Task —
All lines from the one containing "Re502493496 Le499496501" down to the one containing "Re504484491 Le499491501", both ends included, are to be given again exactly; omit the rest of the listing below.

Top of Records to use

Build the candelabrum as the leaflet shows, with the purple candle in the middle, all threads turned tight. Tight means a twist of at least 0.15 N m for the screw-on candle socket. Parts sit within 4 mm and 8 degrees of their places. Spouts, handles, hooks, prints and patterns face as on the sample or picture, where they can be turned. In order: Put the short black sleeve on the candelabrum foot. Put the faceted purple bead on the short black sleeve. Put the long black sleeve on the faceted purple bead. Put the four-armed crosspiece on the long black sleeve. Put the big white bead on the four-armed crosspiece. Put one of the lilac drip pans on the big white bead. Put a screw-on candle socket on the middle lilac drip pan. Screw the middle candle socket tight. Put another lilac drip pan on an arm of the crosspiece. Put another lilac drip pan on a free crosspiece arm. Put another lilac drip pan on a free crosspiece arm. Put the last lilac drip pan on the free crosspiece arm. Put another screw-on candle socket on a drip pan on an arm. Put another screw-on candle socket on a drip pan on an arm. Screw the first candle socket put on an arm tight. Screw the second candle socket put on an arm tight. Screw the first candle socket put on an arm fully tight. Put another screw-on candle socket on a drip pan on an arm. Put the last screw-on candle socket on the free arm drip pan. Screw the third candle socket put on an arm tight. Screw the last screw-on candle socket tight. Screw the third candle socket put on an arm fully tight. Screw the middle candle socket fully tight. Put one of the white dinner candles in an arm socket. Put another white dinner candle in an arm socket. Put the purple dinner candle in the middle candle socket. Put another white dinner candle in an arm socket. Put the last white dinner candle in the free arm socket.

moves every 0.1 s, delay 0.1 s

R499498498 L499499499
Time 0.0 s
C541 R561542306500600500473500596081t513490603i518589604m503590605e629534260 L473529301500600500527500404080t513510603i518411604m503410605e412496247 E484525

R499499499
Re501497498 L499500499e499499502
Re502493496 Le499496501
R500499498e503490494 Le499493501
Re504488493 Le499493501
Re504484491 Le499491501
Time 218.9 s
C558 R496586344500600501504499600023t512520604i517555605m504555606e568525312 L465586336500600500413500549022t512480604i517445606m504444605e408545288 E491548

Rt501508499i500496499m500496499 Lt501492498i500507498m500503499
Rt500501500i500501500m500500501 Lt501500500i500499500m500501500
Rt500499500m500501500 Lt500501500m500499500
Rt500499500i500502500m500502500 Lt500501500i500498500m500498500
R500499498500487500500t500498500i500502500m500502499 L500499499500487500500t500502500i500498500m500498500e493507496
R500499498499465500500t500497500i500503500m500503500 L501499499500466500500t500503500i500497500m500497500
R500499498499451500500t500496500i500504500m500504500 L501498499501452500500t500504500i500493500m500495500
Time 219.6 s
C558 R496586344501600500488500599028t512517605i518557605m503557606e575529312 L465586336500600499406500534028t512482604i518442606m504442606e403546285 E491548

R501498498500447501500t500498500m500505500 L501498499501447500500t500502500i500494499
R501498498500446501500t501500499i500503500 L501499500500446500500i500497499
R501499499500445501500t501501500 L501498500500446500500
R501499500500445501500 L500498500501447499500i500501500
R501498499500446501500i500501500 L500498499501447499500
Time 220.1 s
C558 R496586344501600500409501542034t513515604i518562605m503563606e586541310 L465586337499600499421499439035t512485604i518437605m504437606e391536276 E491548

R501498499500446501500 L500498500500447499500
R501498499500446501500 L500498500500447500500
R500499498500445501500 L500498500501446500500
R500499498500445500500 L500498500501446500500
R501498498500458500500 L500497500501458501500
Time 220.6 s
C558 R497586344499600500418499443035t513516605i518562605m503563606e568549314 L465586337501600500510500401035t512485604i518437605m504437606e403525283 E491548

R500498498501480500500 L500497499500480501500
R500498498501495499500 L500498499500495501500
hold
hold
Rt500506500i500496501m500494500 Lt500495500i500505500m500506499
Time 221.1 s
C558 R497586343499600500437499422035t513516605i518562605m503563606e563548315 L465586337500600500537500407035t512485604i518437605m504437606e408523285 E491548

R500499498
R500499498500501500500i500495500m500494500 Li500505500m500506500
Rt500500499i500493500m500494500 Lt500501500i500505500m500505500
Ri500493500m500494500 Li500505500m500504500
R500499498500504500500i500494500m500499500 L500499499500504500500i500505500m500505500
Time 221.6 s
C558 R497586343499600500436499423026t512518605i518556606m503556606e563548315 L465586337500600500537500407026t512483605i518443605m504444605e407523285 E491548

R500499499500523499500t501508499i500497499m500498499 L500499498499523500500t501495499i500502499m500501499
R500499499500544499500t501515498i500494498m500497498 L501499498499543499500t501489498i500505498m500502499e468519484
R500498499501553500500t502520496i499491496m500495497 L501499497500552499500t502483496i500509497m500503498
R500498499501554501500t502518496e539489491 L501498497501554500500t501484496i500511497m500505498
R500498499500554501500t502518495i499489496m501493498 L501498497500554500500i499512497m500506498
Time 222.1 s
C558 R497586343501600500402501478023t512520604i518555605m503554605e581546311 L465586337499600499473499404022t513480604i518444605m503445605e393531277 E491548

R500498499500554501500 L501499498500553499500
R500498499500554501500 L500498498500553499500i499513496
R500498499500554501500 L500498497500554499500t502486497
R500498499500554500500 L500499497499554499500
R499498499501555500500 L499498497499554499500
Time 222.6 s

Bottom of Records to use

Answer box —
Re502493496 Le499496501
R500499498e503490494 Le499493501
Re504488493 Le499493501
Re504484491 Le499491501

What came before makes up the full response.